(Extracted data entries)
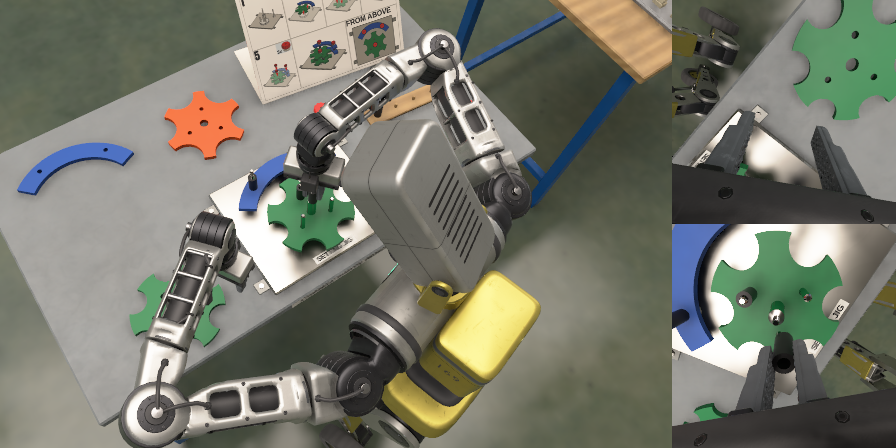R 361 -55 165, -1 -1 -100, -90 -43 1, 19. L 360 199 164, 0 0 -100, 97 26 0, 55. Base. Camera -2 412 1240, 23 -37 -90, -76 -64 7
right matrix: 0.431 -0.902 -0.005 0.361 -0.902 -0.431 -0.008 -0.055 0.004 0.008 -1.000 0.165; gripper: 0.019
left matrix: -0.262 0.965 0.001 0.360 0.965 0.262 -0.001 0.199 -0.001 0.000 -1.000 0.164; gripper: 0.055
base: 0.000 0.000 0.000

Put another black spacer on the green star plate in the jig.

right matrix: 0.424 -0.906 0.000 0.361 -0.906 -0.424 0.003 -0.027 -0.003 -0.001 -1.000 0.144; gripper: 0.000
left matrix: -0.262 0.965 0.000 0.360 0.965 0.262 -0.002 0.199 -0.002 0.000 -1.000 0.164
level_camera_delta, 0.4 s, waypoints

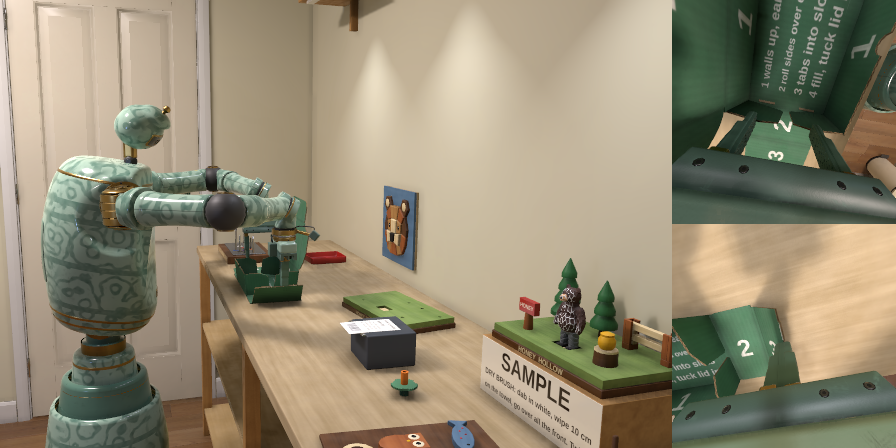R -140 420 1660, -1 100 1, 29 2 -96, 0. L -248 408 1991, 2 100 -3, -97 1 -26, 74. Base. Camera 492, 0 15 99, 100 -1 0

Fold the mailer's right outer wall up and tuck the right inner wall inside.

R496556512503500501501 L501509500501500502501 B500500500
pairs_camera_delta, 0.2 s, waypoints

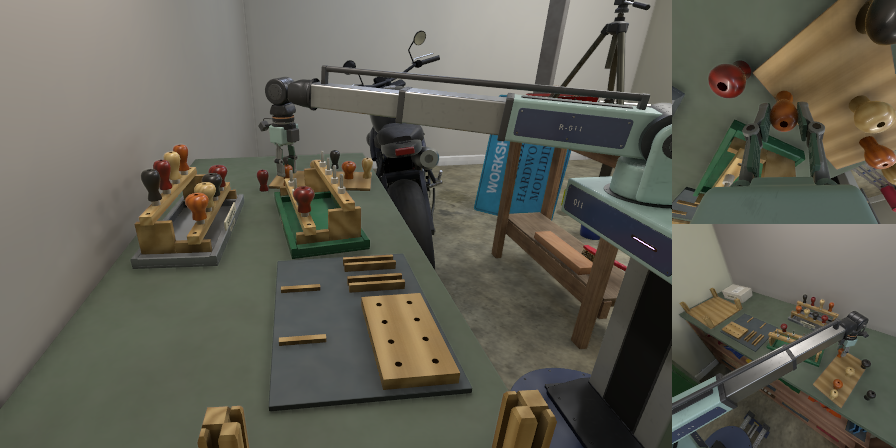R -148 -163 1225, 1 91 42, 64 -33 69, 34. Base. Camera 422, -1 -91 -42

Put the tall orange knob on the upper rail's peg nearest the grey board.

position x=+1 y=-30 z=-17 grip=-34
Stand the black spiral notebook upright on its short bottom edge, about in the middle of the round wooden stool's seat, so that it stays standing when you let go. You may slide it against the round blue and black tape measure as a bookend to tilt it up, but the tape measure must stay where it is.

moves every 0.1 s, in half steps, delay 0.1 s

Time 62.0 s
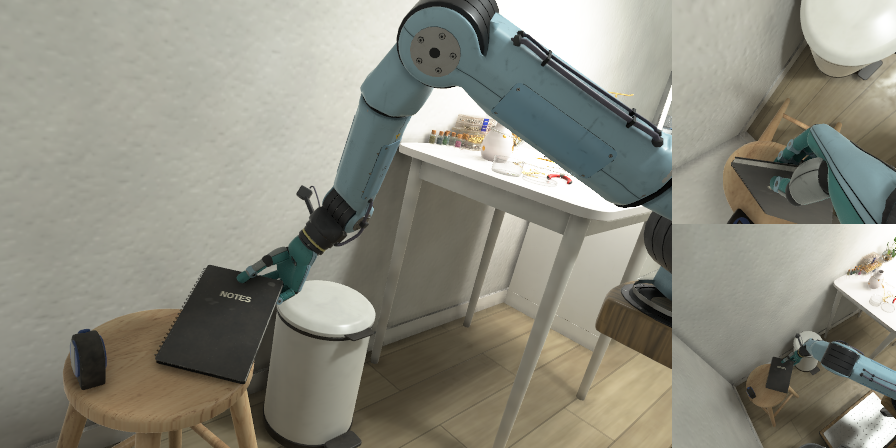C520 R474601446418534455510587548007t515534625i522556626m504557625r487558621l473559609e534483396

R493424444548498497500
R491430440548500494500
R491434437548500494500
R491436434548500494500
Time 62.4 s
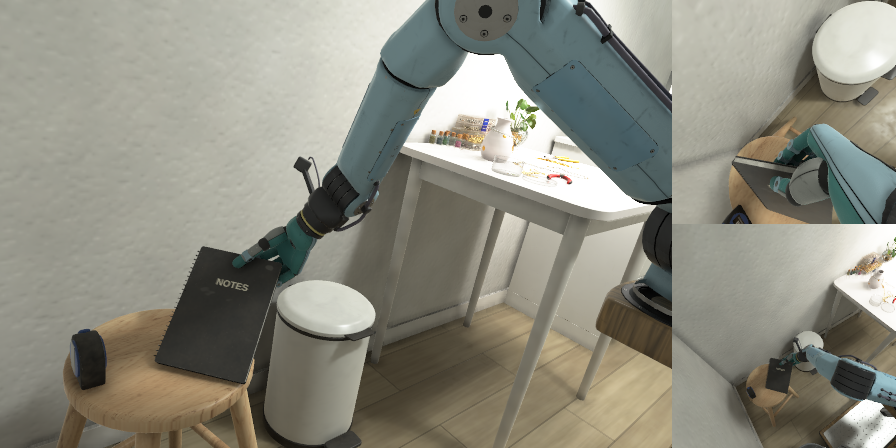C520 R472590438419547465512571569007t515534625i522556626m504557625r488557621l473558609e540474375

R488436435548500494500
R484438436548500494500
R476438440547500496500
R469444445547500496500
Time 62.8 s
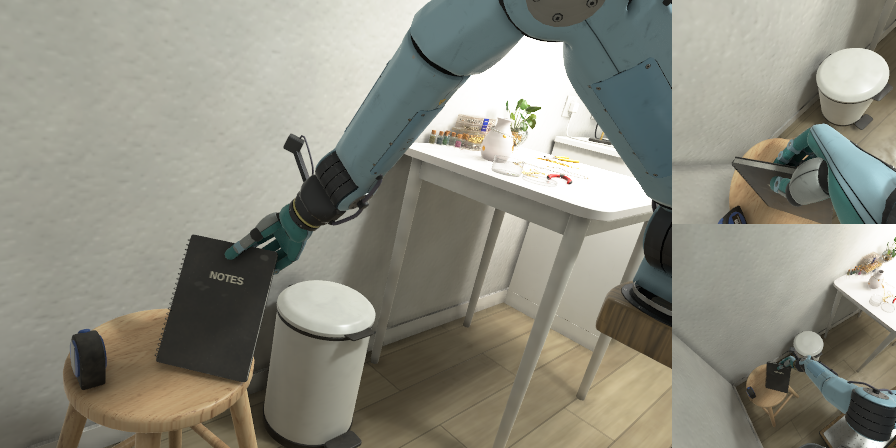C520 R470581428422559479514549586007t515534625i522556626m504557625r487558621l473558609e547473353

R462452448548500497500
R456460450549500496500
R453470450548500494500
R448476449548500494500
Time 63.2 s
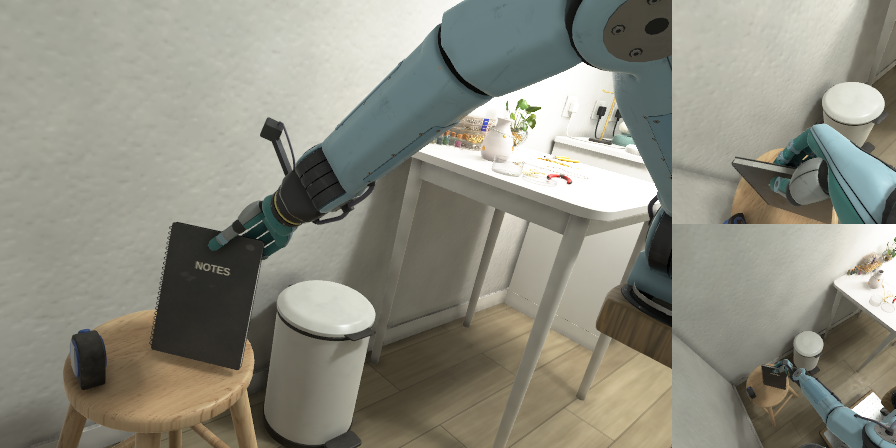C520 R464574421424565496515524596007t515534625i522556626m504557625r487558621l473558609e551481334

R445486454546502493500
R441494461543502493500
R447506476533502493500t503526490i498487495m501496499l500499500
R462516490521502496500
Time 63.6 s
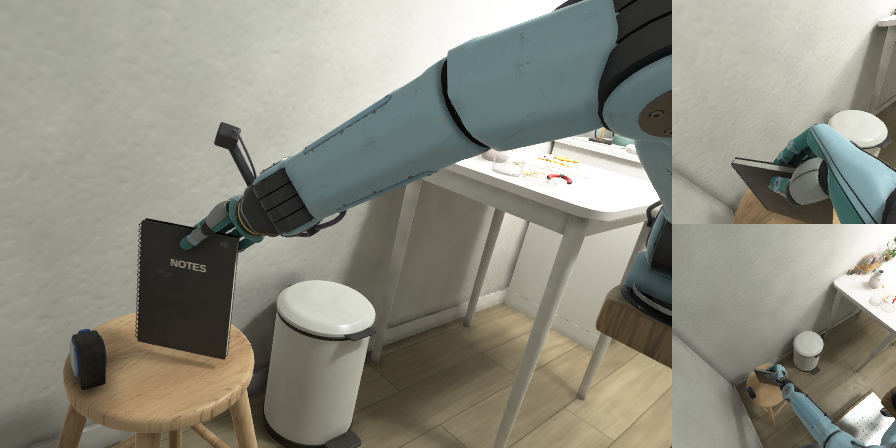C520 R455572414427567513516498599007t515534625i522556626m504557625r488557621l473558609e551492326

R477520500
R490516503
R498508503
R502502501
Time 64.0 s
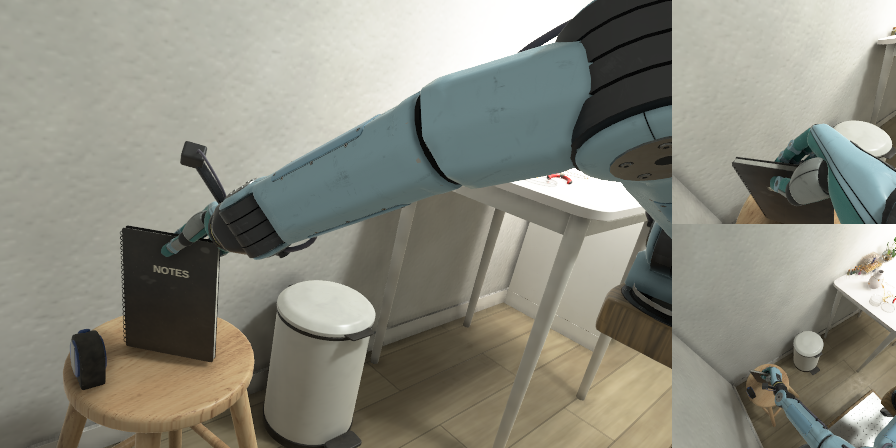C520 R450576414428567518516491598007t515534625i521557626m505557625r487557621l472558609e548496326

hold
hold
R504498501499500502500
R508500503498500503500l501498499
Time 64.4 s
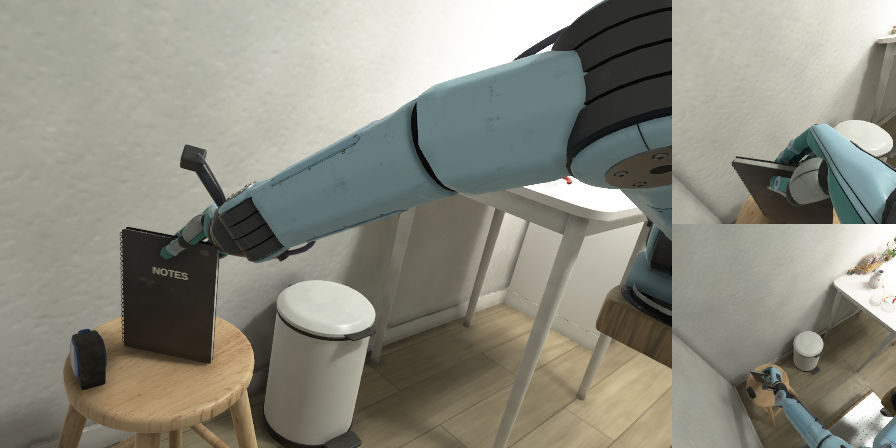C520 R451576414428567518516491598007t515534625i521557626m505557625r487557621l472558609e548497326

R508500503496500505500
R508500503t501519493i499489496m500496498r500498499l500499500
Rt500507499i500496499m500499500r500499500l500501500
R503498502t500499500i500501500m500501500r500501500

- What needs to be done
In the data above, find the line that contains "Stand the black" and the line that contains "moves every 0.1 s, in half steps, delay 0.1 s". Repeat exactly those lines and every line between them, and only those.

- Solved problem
Stand the black spiral notebook upright on its short bottom edge, about in the middle of the round wooden stool's seat, so that it stays standing when you let go. You may slide it against the round blue and black tape measure as a bookend to tilt it up, but the tape measure must stay where it is.

moves every 0.1 s, in half steps, delay 0.1 s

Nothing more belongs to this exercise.